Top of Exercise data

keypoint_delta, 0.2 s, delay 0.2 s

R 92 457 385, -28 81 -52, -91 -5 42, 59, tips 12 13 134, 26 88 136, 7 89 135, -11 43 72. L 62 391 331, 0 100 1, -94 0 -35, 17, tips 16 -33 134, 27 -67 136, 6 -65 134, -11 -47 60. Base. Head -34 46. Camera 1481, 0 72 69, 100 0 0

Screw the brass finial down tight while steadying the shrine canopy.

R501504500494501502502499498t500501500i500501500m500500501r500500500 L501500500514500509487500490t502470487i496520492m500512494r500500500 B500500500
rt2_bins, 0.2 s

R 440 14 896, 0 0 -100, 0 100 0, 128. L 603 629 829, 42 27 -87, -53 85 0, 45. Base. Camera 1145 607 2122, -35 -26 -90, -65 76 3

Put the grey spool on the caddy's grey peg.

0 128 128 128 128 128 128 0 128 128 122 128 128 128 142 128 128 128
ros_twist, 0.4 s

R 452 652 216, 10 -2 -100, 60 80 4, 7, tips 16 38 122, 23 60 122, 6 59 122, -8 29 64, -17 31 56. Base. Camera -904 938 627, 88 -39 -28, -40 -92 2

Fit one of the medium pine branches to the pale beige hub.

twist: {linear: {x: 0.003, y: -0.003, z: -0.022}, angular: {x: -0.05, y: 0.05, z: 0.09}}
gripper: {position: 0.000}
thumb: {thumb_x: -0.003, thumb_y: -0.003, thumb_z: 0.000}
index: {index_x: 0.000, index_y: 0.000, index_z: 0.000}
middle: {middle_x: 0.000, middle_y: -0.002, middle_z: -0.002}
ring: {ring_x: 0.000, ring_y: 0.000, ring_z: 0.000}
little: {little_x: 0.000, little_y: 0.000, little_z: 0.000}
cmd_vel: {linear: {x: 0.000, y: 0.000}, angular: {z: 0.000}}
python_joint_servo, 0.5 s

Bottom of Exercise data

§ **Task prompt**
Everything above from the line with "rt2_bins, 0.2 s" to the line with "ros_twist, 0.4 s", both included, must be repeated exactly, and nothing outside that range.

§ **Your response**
rt2_bins, 0.2 s

R 440 14 896, 0 0 -100, 0 100 0, 128. L 603 629 829, 42 27 -87, -53 85 0, 45. Base. Camera 1145 607 2122, -35 -26 -90, -65 76 3

Put the grey spool on the caddy's grey peg.

0 128 128 128 128 128 128 0 128 128 122 128 128 128 142 128 128 128
ros_twist, 0.4 s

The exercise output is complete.